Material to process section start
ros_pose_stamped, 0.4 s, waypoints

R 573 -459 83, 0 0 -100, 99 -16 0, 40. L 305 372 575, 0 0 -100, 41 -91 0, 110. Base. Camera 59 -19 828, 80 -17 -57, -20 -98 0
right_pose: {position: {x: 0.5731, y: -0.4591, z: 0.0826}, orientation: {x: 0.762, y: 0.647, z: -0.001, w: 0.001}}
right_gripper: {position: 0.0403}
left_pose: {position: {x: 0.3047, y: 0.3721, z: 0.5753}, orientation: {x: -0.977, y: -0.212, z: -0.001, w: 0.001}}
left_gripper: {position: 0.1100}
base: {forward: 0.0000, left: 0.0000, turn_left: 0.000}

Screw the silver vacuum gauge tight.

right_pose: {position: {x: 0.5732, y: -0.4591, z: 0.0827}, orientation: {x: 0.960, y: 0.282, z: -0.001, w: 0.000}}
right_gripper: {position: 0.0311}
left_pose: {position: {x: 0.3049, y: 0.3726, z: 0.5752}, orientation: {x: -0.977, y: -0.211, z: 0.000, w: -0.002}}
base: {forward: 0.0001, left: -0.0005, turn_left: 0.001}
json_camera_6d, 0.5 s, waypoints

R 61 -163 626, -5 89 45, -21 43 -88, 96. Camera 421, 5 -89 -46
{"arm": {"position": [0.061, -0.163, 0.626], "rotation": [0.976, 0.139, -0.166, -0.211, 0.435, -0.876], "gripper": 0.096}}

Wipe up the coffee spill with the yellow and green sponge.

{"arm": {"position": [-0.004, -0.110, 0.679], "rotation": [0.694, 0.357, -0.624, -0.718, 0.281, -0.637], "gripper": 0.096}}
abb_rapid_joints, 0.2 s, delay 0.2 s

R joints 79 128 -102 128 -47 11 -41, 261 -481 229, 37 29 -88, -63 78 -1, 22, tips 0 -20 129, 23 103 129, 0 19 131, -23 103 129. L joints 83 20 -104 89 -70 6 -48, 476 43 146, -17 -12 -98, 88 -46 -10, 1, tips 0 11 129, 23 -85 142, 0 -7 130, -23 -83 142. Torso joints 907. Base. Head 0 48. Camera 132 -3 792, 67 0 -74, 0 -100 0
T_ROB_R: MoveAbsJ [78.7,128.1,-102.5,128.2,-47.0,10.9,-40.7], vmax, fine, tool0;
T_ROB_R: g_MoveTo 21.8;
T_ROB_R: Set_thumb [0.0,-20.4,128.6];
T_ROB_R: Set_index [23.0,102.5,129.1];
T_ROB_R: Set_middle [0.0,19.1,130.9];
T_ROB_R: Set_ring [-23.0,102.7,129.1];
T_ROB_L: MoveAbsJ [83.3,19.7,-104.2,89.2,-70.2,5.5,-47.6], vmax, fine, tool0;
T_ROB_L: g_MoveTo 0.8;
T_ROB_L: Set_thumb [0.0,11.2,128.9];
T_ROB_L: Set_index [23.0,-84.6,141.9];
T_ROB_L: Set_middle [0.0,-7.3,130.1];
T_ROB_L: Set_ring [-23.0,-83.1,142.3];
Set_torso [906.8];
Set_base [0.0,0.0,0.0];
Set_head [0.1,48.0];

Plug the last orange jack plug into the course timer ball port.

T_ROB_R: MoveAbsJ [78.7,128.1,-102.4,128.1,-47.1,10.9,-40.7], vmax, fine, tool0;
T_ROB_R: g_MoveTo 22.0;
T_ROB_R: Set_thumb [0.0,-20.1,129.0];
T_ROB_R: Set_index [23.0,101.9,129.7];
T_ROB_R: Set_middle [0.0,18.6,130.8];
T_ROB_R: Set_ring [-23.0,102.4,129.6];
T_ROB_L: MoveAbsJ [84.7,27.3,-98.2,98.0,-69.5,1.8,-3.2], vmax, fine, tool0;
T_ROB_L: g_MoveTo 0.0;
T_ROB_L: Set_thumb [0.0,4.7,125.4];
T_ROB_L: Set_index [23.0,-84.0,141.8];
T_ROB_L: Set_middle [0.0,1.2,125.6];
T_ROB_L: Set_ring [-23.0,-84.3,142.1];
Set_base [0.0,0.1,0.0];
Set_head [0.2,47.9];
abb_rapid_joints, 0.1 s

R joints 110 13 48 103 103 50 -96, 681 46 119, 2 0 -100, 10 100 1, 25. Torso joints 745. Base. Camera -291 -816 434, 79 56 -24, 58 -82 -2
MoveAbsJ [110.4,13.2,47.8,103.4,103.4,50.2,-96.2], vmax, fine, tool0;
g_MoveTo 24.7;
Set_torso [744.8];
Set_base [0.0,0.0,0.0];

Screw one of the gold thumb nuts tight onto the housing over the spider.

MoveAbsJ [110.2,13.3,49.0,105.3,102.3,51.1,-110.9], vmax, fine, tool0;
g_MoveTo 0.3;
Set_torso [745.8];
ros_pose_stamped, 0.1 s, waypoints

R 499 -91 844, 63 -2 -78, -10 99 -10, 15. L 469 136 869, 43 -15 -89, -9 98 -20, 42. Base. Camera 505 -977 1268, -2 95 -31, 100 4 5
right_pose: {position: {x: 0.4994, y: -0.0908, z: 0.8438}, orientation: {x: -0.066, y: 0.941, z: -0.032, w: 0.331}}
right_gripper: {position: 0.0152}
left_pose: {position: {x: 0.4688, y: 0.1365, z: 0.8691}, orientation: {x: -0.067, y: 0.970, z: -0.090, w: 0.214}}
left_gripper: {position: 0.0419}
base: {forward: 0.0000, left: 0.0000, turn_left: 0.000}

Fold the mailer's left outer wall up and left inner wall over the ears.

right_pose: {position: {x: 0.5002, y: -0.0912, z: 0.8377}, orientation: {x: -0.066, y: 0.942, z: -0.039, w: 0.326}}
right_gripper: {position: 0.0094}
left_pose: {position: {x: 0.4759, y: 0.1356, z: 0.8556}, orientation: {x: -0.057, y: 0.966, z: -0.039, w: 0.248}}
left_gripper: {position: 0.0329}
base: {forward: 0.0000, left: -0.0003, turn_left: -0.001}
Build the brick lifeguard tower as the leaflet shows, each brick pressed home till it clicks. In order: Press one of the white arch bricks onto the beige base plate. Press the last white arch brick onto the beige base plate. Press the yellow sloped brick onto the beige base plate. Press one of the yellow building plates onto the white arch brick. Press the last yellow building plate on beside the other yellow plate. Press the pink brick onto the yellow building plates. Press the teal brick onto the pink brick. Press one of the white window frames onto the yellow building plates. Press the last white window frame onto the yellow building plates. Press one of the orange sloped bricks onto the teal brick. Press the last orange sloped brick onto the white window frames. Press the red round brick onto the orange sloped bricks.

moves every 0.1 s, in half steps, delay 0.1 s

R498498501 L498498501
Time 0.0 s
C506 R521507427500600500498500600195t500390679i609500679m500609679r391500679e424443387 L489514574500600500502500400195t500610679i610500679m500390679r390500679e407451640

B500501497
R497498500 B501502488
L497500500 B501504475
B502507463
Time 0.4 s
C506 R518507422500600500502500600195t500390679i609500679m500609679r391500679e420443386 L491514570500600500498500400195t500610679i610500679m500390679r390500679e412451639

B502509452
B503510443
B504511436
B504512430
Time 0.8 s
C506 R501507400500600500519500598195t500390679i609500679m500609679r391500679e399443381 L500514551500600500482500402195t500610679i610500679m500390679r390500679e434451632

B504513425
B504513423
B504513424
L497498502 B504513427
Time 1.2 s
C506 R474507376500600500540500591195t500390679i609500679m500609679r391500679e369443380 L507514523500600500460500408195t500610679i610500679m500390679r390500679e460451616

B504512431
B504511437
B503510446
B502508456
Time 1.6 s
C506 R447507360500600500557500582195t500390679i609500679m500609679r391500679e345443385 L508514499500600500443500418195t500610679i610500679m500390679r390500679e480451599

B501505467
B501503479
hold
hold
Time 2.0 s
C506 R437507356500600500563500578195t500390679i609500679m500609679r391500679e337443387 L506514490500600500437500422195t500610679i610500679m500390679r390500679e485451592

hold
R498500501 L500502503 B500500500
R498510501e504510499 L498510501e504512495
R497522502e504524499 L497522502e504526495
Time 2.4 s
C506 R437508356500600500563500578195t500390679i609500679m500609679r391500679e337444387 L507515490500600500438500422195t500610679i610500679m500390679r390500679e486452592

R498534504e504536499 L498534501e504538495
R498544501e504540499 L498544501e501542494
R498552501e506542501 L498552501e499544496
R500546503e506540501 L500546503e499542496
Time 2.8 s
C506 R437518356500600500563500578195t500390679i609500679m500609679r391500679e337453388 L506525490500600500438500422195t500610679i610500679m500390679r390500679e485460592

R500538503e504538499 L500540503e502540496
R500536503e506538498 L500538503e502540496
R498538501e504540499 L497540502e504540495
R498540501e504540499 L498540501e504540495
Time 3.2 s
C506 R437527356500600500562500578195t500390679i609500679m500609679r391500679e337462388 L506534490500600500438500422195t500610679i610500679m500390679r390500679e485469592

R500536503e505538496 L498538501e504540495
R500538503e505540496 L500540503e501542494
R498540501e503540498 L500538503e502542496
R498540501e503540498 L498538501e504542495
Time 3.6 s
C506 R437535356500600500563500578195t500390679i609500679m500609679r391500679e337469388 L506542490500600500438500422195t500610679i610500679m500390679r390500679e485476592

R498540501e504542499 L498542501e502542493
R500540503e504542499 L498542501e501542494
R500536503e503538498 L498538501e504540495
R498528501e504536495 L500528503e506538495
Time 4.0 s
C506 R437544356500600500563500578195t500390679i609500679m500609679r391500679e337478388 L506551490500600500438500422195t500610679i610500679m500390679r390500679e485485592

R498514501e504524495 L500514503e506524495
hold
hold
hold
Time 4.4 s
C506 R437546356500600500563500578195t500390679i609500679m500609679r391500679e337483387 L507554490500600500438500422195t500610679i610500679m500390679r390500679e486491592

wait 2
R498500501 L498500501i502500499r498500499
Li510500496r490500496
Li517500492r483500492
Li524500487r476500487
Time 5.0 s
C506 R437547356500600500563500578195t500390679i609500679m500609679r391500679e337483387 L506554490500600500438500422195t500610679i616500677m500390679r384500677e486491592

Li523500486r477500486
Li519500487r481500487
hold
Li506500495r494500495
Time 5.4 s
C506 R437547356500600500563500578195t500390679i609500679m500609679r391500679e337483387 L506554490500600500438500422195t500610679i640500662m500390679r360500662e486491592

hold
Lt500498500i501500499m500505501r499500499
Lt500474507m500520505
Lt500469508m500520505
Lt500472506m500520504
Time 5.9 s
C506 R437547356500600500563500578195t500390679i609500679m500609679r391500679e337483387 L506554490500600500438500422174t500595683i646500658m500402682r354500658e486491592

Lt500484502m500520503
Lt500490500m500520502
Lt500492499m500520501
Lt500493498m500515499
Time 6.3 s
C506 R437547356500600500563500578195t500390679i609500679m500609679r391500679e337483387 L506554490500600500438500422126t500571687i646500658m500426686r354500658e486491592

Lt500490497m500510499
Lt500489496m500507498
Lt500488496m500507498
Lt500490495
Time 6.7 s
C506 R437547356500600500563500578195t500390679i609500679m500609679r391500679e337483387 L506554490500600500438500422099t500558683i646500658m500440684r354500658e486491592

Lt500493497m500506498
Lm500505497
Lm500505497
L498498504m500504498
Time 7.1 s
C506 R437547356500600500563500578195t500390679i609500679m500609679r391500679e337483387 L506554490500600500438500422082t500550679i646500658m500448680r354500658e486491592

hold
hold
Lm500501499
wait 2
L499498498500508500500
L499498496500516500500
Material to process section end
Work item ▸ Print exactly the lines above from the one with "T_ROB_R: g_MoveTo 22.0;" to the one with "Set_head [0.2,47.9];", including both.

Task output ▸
T_ROB_R: g_MoveTo 22.0;
T_ROB_R: Set_thumb [0.0,-20.1,129.0];
T_ROB_R: Set_index [23.0,101.9,129.7];
T_ROB_R: Set_middle [0.0,18.6,130.8];
T_ROB_R: Set_ring [-23.0,102.4,129.6];
T_ROB_L: MoveAbsJ [84.7,27.3,-98.2,98.0,-69.5,1.8,-3.2], vmax, fine, tool0;
T_ROB_L: g_MoveTo 0.0;
T_ROB_L: Set_thumb [0.0,4.7,125.4];
T_ROB_L: Set_index [23.0,-84.0,141.8];
T_ROB_L: Set_middle [0.0,1.2,125.6];
T_ROB_L: Set_ring [-23.0,-84.3,142.1];
Set_base [0.0,0.1,0.0];
Set_head [0.2,47.9];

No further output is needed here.